Technical & Commercial Requirements of Wool Testing Systems
This paper is Part 1 in a series titled Fundamental Principles of Fibre Diameter Measurement.
Abstract
Objective measurements now provide the primary information used to determine the market value of greasy wool. They ensure that wool producers get paid a fair price and that processors are able to purchase greasy wool and then manufacture tops, yarns and fabrics of a specified quality.
The important parameters that are now measured and certified for most of Australia’s wool are:
- Wool Base;
- Vegetable Matter Base and Hardheads & Twigs;
- Mean Fibre Diameter & Coefficient of Variation of Diameter; and
- Staple Length, Strength & Position of Break.
A small proportion of the clip is also certified for colour. Other, non-certified information, such as curvature and vegetable matter base, is also available.
The Test Methods and associated technologies for determining these parameters have been developed and refined over the last 30 years by the International Wool Textiles Organisation.
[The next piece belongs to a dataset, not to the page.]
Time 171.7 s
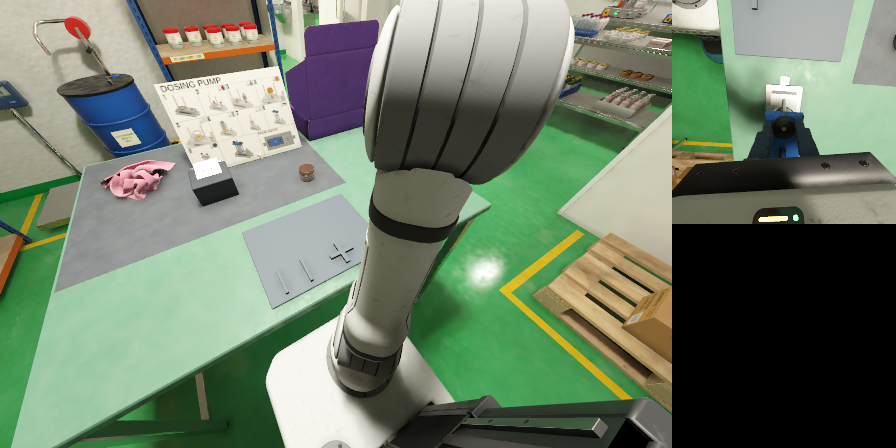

This has involved technical input from engineers and scientists from all around the world, and commercial input from wool producers, wool agents, wool buyers, wool traders and wool processors, thereby ensuring that the Test Methods are technically sound while at the same time meeting, as far as is reasonably practicable, the commercial requirements.
The technology used for IWTO Certification has also found application in providing information for selecting animals, although the testing systems or protocols used have not been standardised.
Increasingly, alternative technologies for measuring some parameters are becoming available, and expenditure for research into and development of as yet unknown but hopefully less expensive new technologies is also being considered. Before the commercial implications of using these new technologies can be understood it is necessary to understand the criteria for establishing their equivalence to those they are designed to complement or supplant.
This paper provides an overview of these criteria.